Sunday, September 30, 2018

Generally Disappointed in "The Lies That Bind"

I finished reading Kwame Anthony Appiah's The Lies That Bind and was totally underwhelmed; the book feels like a missed opportunity. He spends 6 chapters demonstrating, quiet eloquently in places, that Sturgeon was right, only to finish up with the world's most milquetoast coda.

If it turns out, as Appiah has so ably demonstrated, that our conceptions of religion ("creed") or race ("color") are badly mistaken, then surely that has some implications for current discourse? I mean, he writes "The modes of identity we'e considered can all become for of confinement, conceptual mistakes underwriting moral ones." (p. 218), which would be a great segue to the second half of the book where he talks about common moral mistakes in the present. And yet the book ends at p. 219 with a bland call for us to recognize our shared humanity.

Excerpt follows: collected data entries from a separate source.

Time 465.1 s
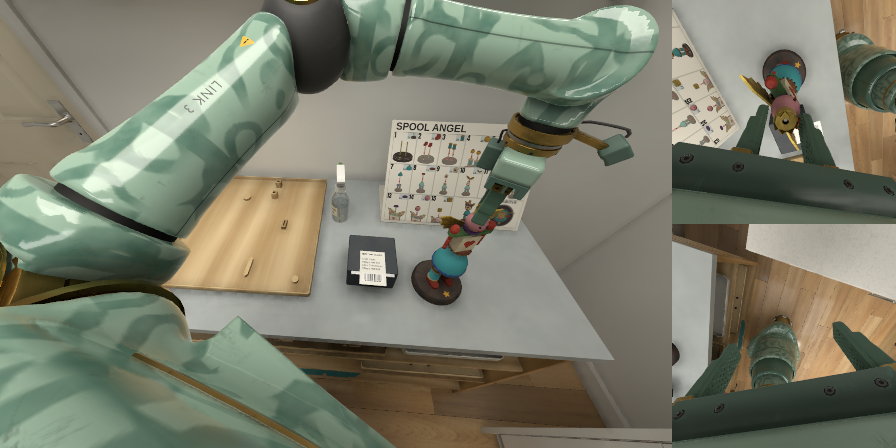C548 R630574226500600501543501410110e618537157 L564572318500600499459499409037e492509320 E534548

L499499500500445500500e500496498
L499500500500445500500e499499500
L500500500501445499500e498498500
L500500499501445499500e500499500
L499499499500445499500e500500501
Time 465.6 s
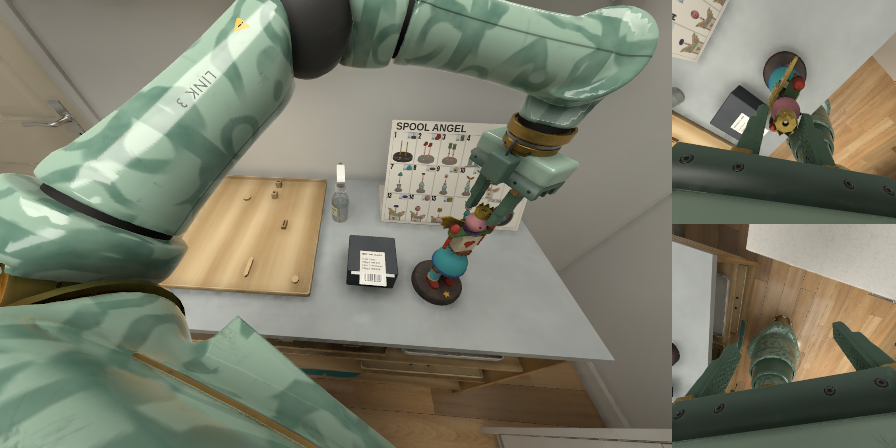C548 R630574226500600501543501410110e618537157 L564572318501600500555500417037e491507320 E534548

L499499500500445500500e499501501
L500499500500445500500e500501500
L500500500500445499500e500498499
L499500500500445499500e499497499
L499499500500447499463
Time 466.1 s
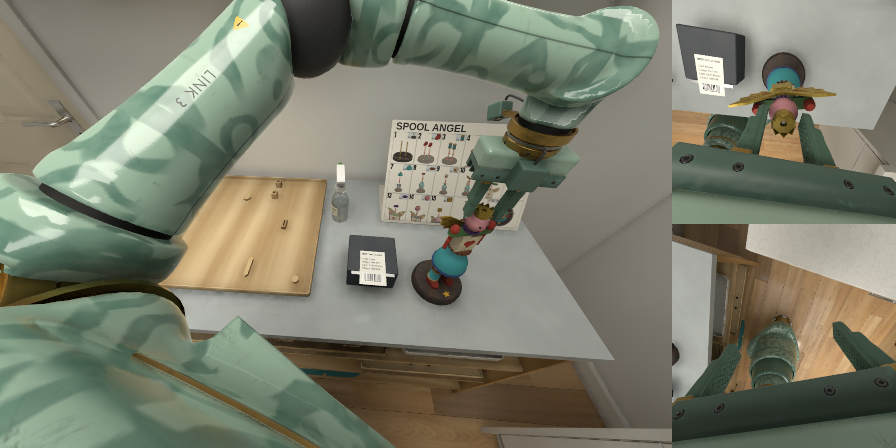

What gives? I mean, its a glaring and obvious omission which cries out for explanation. As far as I can tell Appiah has a lot of credibility with the public at large, which puts him in a good position to say something that people will actually listen to. His decision not to venture into an explication of moral mistakes stems from what?

I can't really even hazard a guess... maybe he just didn't want to? In any case, The Lies That Bind ends up feeling like a joke without a punchline.